Pomysł może i dobry,ale ja widział bym to inaczej, niech osoby którym została udzielona pomoc dodają “punkt” reputacji pomagającemu lub coś w tym stylu bo faktycznie obciążać jeszcze modów dodatkowym zajęciem :x . Można by też pomyśleć o punktach negatywnych :lol:

Przecież są - warny.

Tak ale tylko mod go może nałożyć na osobnika, a ja myślałem o jakiejś przeciwwadze do pozytywów nadawanych z pomoc, wtedy by było wiadomo kto pisze aby pisać

a kto aby pomóc, choć może nie jest to idealne rozwiązanie, ale czy da sie lepiej ??

Zrobiło by sie wielkie zamieszanie + niepotrzebne zapytania do bazy.

IMO zbedne.

tores1977 , tak jak wspomniał Piwollo , wzrasta ruch do SQL’a -> strona zwalnia. Ponadto, takie punkty trzeba weryfikować, bo przecież może ktoś nie lubić danego usera i dawać mu same ‘minusy’, a to znów narzuca dodatkowe obowiązki na moderatorów.
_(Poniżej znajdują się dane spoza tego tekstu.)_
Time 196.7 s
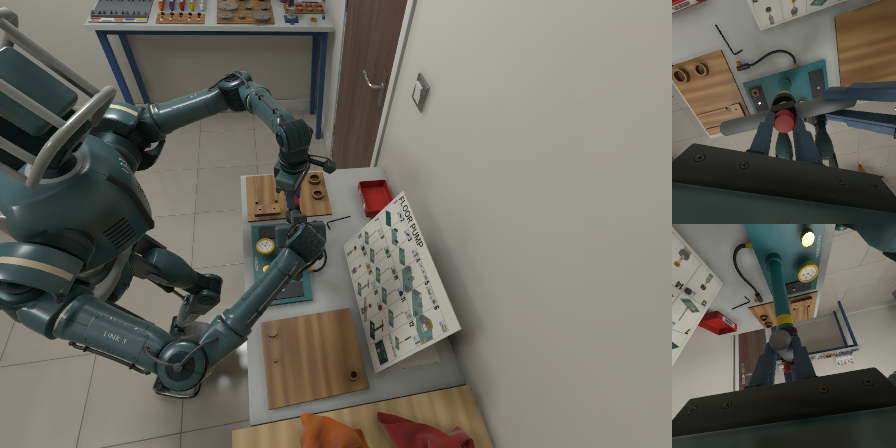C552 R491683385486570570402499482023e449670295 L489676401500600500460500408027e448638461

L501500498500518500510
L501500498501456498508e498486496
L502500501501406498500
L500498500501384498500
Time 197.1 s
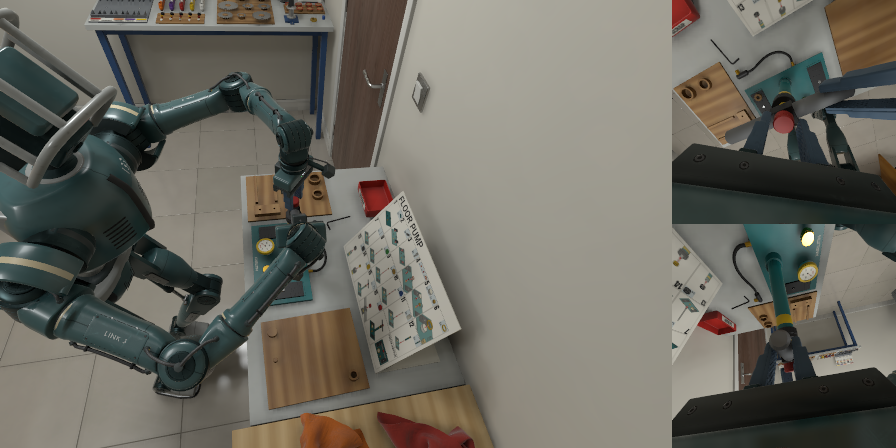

IMO, pomysł całkowicie nietrafiony.

witek-pl , do czasu jak wyrosłem z nocnika mineło ponad 30 lat , a co do teori to w realu często się sprawdza (mniejsze oczekiwania , mniejsze rozczarowanie)

Nie twierdze że nie ma ludzi kturzy pomagają bezinteresownie (sam często to robie) ale wielu ludzi (znam takich z własnej miejscowości) mają podejście “wiem ale nie powiem” - bo po co?

  • wujek ma sklep komputerowy a brat cioteczny-stryjeczny (dokładnie nie wiem) ma serwis

powiem - kasa ucieka

Więc kieruj się własną teorią , ja pozostane przy swojej

Jeszcze nie tak dawno pisałem “szanujmy siebie” (mniejsza o to jak zostało skomentowane) viewtopic.php?f=5&t=60917&st=0&sk=t&sd=a&start=60 a Ty z nocnikiem wyskakujesz?

Nadawanie punktów za dobrą poradę, może by się sprawdziło, ale od początku istnienia forum. Osoby, które udzieliły po kilka tysięcy porad i ich zasługi są bezdyskusyjne, stracą na starcie niesamowicie wiele. Jak im to wyrównać? Raczej nie da się tego wykonać. O karach, czyli negatywach, już przypomniał Piwollo.

Desperat szukając porady, gdy trafi na forum, stosuje sie do każdej wskazówki. Czasem może to być “gwóźdź do trumny”. Współpraca z administracją forum, ze strony doświadczonych forumowiczów, może zapobiec takim sytuacjom a szkodnika przystopować i w razie czego wyeliminować.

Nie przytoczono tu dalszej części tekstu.